Experiência de três décadas leva marceneiro a dar nova vida a madeiras carregadas de passado

Por: Daniela Montenegro
A marcenaria contemporânea vem ganhando novos significados quando alia técnica, sustentabilidade e memória afetiva. Nesse cenário, o marceneiro Eliézer Bember se destaca ao transformar madeiras antigas, carregadas de história familiar, em móveis exclusivos que unem design, emoção e consciência ambiental.
Atuando no setor moveleiro desde 1993, Eliézer iniciou sua trajetória ainda na adolescência, no ABC paulista, como aprendiz de marceneiro. Com o passar dos anos, consolidou-se como especialista em projetos personalizados, atuando desde a leitura de desenhos técnicos até a execução e montagem completa de peças sob medida. Hoje, atende um público exigente na cidade de São Paulo, incluindo clientes que buscam exclusividade e discrição.
O diferencial do seu trabalho está na capacidade de ressignificar materiais que seriam descartados. Portas antigas, janelas, assoalhos e até bancos familiares ganham nova função e passam a compor ambientes contemporâneos sem perder sua essência original. Mais do que móveis, as peças criadas carregam narrativas afetivas que atravessam gerações.
“Quando trabalho com madeira antiga, não estou apenas construindo um móvel, estou preservando histórias de família que não podem ser substituídas”, afirma Eliézer Bember.
A prática adotada pelo marceneiro está diretamente ligada ao conceito de upcycling, que consiste em reaproveitar materiais descartados e transformá-los em produtos de maior valor agregado. Além do aspecto emocional, essa abordagem também contribui para a sustentabilidade, reduzindo o impacto ambiental e a necessidade de extração de novas matérias-primas.
“Cada peça reaproveitada representa menos uma árvore derrubada e mais uma história preservada dentro de casa”, destaca o especialista.
Outro ponto forte do trabalho está na qualidade dos materiais antigos, frequentemente superiores aos atuais. Madeiras de lei, já naturalmente curadas pelo tempo, apresentam maior resistência e durabilidade, além de uma estética única marcada pela pátina e pelos sinais do uso.

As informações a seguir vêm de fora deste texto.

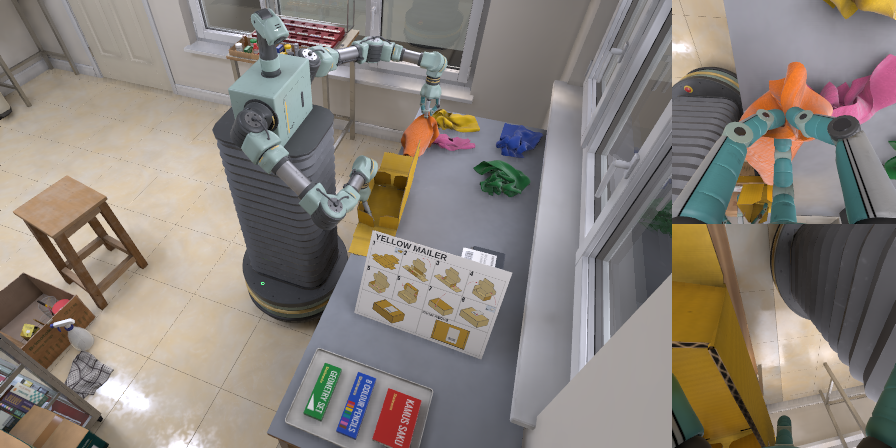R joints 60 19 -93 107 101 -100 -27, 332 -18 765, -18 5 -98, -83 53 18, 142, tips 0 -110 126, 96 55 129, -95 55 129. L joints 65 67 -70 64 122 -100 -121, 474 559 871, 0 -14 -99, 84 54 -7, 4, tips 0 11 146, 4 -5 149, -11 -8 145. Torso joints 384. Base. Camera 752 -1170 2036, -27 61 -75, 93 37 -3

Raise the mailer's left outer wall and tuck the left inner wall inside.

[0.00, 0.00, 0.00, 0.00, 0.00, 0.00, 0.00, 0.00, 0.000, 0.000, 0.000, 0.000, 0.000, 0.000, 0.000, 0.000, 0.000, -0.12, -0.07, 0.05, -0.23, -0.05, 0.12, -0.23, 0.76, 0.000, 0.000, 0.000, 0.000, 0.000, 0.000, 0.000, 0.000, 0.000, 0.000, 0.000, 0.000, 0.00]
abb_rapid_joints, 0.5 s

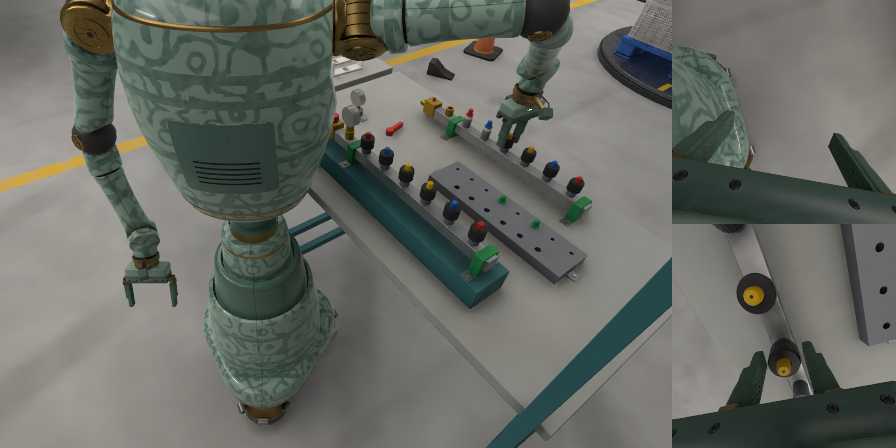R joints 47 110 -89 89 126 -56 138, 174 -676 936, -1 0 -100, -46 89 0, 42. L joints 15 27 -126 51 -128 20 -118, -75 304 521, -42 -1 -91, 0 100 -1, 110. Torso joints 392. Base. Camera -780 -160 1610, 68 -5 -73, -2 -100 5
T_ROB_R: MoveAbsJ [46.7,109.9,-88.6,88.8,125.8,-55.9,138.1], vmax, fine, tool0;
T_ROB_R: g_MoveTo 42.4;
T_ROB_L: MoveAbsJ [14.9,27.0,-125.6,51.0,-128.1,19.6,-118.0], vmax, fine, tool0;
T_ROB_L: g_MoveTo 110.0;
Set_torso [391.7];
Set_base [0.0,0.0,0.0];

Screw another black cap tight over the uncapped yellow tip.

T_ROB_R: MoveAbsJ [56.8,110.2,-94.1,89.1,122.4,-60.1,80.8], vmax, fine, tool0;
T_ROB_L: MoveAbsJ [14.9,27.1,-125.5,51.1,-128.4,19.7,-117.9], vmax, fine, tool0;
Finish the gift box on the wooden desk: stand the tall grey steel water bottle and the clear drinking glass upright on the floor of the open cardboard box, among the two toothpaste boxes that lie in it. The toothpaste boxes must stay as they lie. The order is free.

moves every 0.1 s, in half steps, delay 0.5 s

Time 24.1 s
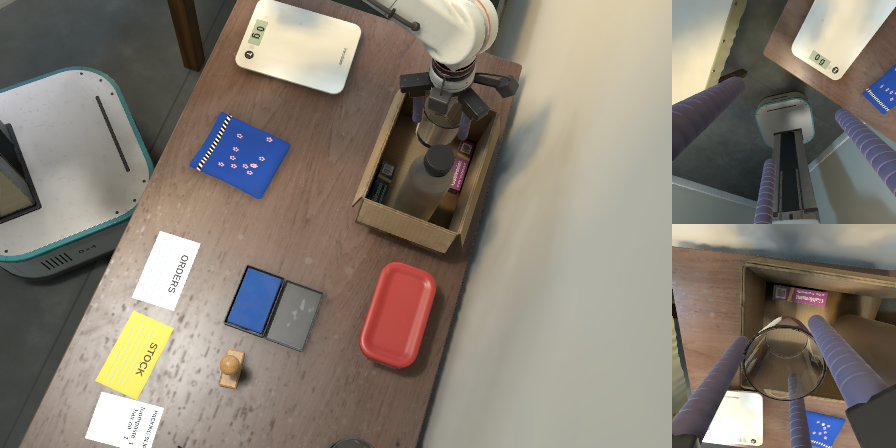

“Essas marcas do tempo não são imperfeições, são assinaturas da vida. Elas tornam cada móvel absolutamente exclusivo”, explica Eliézer.
Ao longo da carreira, ele também desenvolveu soluções que envolvem diferentes áreas da marcenaria, serralheria e metalon, adaptando projetos complexos para alcançar resultados funcionais e esteticamente sofisticados. Esse domínio técnico permitiu a criação de peças personalizadas para clientes que exigem alto padrão de acabamento, como laca e pinturas em tons exclusivos.
“Meu trabalho é sempre encontrar um equilíbrio entre técnica e sensibilidade, para que o móvel não seja apenas bonito, mas também significativo”, ressalta.
Para Eliézer Bember, a tendência atual do design não está apenas na inovação, mas na reconexão com o passado. Ao invés de descartar materiais antigos, ele defende a restauração e transformação como caminhos para um consumo mais consciente e humano.
“Reutilizar madeira é uma forma de respeitar o tempo, a natureza e as memórias que fazem parte da vida das pessoas”, conclui.